Keep your IDs in lowercase

by Ulysse Carion 21 Aug 2020

When you’re designing a system that needs to assign IDs to things, keep your ID format entirely lowercase. Doing so is a small way to make your life easier in the long term.

You should do this because you will inevitably end up ETLing your IDs into a system whose default behavior is to lowercase things. Datadog and AWS Athena do this, for instance.

If you make your IDs case-sensitive and use both the upper and lower cases, then systems that have a lowercasing step will lose information, and potentially lead to collisions.

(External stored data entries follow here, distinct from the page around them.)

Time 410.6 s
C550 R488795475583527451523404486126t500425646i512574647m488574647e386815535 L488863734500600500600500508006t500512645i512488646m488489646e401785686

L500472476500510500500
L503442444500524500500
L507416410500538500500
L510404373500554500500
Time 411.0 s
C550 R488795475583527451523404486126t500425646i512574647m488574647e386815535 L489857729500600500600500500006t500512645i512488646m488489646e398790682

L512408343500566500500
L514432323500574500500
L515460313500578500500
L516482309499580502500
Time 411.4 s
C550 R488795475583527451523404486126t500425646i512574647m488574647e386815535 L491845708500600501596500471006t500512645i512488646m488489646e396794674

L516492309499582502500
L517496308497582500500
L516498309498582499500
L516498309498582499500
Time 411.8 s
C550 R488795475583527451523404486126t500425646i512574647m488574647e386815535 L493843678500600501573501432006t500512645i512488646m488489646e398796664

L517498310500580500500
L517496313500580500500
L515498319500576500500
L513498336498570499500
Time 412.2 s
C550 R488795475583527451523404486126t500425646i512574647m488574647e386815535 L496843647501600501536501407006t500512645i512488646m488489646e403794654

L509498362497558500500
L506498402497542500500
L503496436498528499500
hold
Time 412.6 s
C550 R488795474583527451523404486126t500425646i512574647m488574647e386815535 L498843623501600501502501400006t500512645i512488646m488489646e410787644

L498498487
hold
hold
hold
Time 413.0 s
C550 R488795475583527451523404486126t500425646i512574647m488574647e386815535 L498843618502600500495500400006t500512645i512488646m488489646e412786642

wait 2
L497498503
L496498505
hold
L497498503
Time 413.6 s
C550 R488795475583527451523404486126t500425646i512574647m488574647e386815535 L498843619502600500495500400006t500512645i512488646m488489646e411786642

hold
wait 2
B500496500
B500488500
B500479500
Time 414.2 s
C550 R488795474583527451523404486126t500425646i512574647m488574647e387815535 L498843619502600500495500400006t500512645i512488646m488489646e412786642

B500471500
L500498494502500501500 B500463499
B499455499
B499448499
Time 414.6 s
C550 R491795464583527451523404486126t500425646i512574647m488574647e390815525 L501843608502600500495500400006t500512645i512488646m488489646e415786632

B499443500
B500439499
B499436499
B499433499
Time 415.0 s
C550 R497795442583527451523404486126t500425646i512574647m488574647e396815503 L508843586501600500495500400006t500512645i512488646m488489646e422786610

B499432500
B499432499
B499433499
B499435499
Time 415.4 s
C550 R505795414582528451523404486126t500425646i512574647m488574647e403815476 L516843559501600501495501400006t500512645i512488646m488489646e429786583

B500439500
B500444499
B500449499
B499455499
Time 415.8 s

In most cases, key collision is either a problem or a disaster.

If you make your IDs use only the upper-case, then you give yourself extra work when you want to take an ID in a system like Datadog or Athena, and look it up inside your systems.

It’s fine if your IDs use only the lower-case, but you normalize upper-case ASCII down to lower-case on input; the important thing is that you always output things in lower-case, so that your output format is byte-for-byte equal to the format that lowercasing systems will output.

Since you’re probably limiting your IDs to the alphanumerics plus maybe hyphen and underscore, this just means you just limit yourself to: [a-z], [0-9], -, and _. If you’re using UUIDs, or something like xyz_$UUID, where xyz indicates what type of data the ID is for (this is the pattern Stripe’s API popularized), you’re already good here: spec-following UUID implementations use lowercase on output, but accept uppercase on input:

Declaration of syntactic structure:

A UUID is an identifier that is unique across both space and time, with respect to the space of all UUIDs. […]

The hexadecimal values “a” through “f” are output as lower case characters and are case insensitive on input.

(From Section 3 of RFC4122.)

Again: it’s a small thing. Not the end of the world if you ignore it. But getting the little things right often makes getting the big things right so much easier.